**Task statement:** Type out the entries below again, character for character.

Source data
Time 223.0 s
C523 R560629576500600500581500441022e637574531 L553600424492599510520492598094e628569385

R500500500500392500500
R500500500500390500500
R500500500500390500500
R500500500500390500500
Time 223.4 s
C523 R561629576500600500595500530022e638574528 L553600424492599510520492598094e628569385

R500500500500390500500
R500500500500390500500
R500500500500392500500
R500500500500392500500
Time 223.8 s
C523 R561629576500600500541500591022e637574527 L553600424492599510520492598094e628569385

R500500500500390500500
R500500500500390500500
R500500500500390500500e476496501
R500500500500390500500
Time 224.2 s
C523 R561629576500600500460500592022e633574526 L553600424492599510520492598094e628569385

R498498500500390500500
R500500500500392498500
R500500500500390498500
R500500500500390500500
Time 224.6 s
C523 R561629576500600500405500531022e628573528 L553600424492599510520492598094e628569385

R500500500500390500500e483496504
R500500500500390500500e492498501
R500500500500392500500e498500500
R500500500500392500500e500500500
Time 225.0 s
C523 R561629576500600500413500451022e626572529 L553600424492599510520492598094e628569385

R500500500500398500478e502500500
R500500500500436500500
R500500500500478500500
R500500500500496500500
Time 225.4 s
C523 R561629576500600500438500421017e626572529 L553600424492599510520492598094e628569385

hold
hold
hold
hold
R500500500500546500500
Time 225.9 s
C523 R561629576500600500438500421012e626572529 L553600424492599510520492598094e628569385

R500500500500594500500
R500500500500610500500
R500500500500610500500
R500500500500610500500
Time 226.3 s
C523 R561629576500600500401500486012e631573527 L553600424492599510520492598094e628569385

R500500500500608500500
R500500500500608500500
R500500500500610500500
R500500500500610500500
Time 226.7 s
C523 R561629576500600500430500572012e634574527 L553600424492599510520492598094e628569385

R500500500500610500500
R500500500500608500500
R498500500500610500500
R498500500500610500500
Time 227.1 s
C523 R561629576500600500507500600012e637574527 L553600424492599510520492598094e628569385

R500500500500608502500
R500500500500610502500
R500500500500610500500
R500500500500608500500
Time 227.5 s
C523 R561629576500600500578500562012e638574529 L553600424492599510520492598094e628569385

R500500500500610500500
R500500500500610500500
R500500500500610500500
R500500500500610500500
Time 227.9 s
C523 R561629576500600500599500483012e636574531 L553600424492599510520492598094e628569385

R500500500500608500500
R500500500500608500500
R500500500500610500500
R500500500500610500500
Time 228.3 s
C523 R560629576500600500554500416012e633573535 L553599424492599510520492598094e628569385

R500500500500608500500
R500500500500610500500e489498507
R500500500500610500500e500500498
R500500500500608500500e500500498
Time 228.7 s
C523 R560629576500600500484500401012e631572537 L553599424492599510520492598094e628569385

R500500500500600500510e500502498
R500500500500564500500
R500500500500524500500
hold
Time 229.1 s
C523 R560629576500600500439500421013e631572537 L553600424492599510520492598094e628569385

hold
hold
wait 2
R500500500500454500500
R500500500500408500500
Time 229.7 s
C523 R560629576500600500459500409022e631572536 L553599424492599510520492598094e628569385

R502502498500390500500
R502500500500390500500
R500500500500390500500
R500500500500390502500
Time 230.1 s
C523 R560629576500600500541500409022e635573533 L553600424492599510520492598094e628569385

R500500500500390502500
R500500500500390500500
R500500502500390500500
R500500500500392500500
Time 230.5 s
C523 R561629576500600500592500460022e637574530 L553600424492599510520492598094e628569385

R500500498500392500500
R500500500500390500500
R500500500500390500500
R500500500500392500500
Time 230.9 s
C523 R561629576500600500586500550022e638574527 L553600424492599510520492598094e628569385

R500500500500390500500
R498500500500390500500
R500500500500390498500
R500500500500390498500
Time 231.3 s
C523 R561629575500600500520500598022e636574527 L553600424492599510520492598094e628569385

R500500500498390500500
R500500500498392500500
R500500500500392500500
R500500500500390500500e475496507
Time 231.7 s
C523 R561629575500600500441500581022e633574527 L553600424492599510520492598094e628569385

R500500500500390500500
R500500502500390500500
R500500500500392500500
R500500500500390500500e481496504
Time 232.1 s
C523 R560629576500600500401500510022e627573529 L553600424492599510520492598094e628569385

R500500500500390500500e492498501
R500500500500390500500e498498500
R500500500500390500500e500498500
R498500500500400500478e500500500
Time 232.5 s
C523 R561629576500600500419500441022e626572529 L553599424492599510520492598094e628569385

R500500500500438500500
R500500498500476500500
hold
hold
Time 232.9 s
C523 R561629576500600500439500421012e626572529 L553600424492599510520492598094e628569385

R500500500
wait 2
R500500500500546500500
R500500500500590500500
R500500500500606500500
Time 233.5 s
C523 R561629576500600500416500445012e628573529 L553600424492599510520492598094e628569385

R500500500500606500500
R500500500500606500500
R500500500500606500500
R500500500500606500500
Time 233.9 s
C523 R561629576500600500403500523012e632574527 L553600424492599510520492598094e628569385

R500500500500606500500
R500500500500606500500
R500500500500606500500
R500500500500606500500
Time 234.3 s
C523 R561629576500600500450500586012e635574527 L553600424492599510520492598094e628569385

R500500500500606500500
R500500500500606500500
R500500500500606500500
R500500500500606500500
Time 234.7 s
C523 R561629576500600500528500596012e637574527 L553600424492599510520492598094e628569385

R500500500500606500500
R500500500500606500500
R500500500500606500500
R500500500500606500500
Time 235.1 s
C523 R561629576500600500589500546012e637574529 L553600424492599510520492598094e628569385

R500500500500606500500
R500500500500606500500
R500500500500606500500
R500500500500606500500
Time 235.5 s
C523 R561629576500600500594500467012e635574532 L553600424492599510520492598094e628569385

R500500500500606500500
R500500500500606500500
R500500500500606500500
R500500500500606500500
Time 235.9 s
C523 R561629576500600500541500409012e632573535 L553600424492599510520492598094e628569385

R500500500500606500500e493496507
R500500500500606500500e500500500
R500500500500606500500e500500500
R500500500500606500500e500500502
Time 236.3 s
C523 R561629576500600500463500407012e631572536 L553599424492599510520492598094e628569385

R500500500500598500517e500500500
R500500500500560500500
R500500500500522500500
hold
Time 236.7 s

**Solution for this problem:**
Time 223.0 s
C523 R560629576500600500581500441022e637574531 L553600424492599510520492598094e628569385

R500500500500392500500
R500500500500390500500
R500500500500390500500
R500500500500390500500
Time 223.4 s
C523 R561629576500600500595500530022e638574528 L553600424492599510520492598094e628569385

R500500500500390500500
R500500500500390500500
R500500500500392500500
R500500500500392500500
Time 223.8 s
C523 R561629576500600500541500591022e637574527 L553600424492599510520492598094e628569385

R500500500500390500500
R500500500500390500500
R500500500500390500500e476496501
R500500500500390500500
Time 224.2 s
C523 R561629576500600500460500592022e633574526 L553600424492599510520492598094e628569385

R498498500500390500500
R500500500500392498500
R500500500500390498500
R500500500500390500500
Time 224.6 s
C523 R561629576500600500405500531022e628573528 L553600424492599510520492598094e628569385

R500500500500390500500e483496504
R500500500500390500500e492498501
R500500500500392500500e498500500
R500500500500392500500e500500500
Time 225.0 s
C523 R561629576500600500413500451022e626572529 L553600424492599510520492598094e628569385

R500500500500398500478e502500500
R500500500500436500500
R500500500500478500500
R500500500500496500500
Time 225.4 s
C523 R561629576500600500438500421017e626572529 L553600424492599510520492598094e628569385

hold
hold
hold
hold
R500500500500546500500
Time 225.9 s
C523 R561629576500600500438500421012e626572529 L553600424492599510520492598094e628569385

R500500500500594500500
R500500500500610500500
R500500500500610500500
R500500500500610500500
Time 226.3 s
C523 R561629576500600500401500486012e631573527 L553600424492599510520492598094e628569385

R500500500500608500500
R500500500500608500500
R500500500500610500500
R500500500500610500500
Time 226.7 s
C523 R561629576500600500430500572012e634574527 L553600424492599510520492598094e628569385

R500500500500610500500
R500500500500608500500
R498500500500610500500
R498500500500610500500
Time 227.1 s
C523 R561629576500600500507500600012e637574527 L553600424492599510520492598094e628569385

R500500500500608502500
R500500500500610502500
R500500500500610500500
R500500500500608500500
Time 227.5 s
C523 R561629576500600500578500562012e638574529 L553600424492599510520492598094e628569385

R500500500500610500500
R500500500500610500500
R500500500500610500500
R500500500500610500500
Time 227.9 s
C523 R561629576500600500599500483012e636574531 L553600424492599510520492598094e628569385

R500500500500608500500
R500500500500608500500
R500500500500610500500
R500500500500610500500
Time 228.3 s
C523 R560629576500600500554500416012e633573535 L553599424492599510520492598094e628569385

R500500500500608500500
R500500500500610500500e489498507
R500500500500610500500e500500498
R500500500500608500500e500500498
Time 228.7 s
C523 R560629576500600500484500401012e631572537 L553599424492599510520492598094e628569385

R500500500500600500510e500502498
R500500500500564500500
R500500500500524500500
hold
Time 229.1 s
C523 R560629576500600500439500421013e631572537 L553600424492599510520492598094e628569385

hold
hold
wait 2
R500500500500454500500
R500500500500408500500
Time 229.7 s
C523 R560629576500600500459500409022e631572536 L553599424492599510520492598094e628569385

R502502498500390500500
R502500500500390500500
R500500500500390500500
R500500500500390502500
Time 230.1 s
C523 R560629576500600500541500409022e635573533 L553600424492599510520492598094e628569385

R500500500500390502500
R500500500500390500500
R500500502500390500500
R500500500500392500500
Time 230.5 s
C523 R561629576500600500592500460022e637574530 L553600424492599510520492598094e628569385

R500500498500392500500
R500500500500390500500
R500500500500390500500
R500500500500392500500
Time 230.9 s
C523 R561629576500600500586500550022e638574527 L553600424492599510520492598094e628569385

R500500500500390500500
R498500500500390500500
R500500500500390498500
R500500500500390498500
Time 231.3 s
C523 R561629575500600500520500598022e636574527 L553600424492599510520492598094e628569385

R500500500498390500500
R500500500498392500500
R500500500500392500500
R500500500500390500500e475496507
Time 231.7 s
C523 R561629575500600500441500581022e633574527 L553600424492599510520492598094e628569385

R500500500500390500500
R500500502500390500500
R500500500500392500500
R500500500500390500500e481496504
Time 232.1 s
C523 R560629576500600500401500510022e627573529 L553600424492599510520492598094e628569385

R500500500500390500500e492498501
R500500500500390500500e498498500
R500500500500390500500e500498500
R498500500500400500478e500500500
Time 232.5 s
C523 R561629576500600500419500441022e626572529 L553599424492599510520492598094e628569385

R500500500500438500500
R500500498500476500500
hold
hold
Time 232.9 s
C523 R561629576500600500439500421012e626572529 L553600424492599510520492598094e628569385

R500500500
wait 2
R500500500500546500500
R500500500500590500500
R500500500500606500500
Time 233.5 s
C523 R561629576500600500416500445012e628573529 L553600424492599510520492598094e628569385

R500500500500606500500
R500500500500606500500
R500500500500606500500
R500500500500606500500
Time 233.9 s
C523 R561629576500600500403500523012e632574527 L553600424492599510520492598094e628569385

R500500500500606500500
R500500500500606500500
R500500500500606500500
R500500500500606500500
Time 234.3 s
C523 R561629576500600500450500586012e635574527 L553600424492599510520492598094e628569385

R500500500500606500500
R500500500500606500500
R500500500500606500500
R500500500500606500500
Time 234.7 s
C523 R561629576500600500528500596012e637574527 L553600424492599510520492598094e628569385

R500500500500606500500
R500500500500606500500
R500500500500606500500
R500500500500606500500
Time 235.1 s
C523 R561629576500600500589500546012e637574529 L553600424492599510520492598094e628569385

R500500500500606500500
R500500500500606500500
R500500500500606500500
R500500500500606500500
Time 235.5 s
C523 R561629576500600500594500467012e635574532 L553600424492599510520492598094e628569385

R500500500500606500500
R500500500500606500500
R500500500500606500500
R500500500500606500500
Time 235.9 s
C523 R561629576500600500541500409012e632573535 L553600424492599510520492598094e628569385

R500500500500606500500e493496507
R500500500500606500500e500500500
R500500500500606500500e500500500
R500500500500606500500e500500502
Time 236.3 s
C523 R561629576500600500463500407012e631572536 L553599424492599510520492598094e628569385

R500500500500598500517e500500500
R500500500500560500500
R500500500500522500500
hold
Time 236.7 s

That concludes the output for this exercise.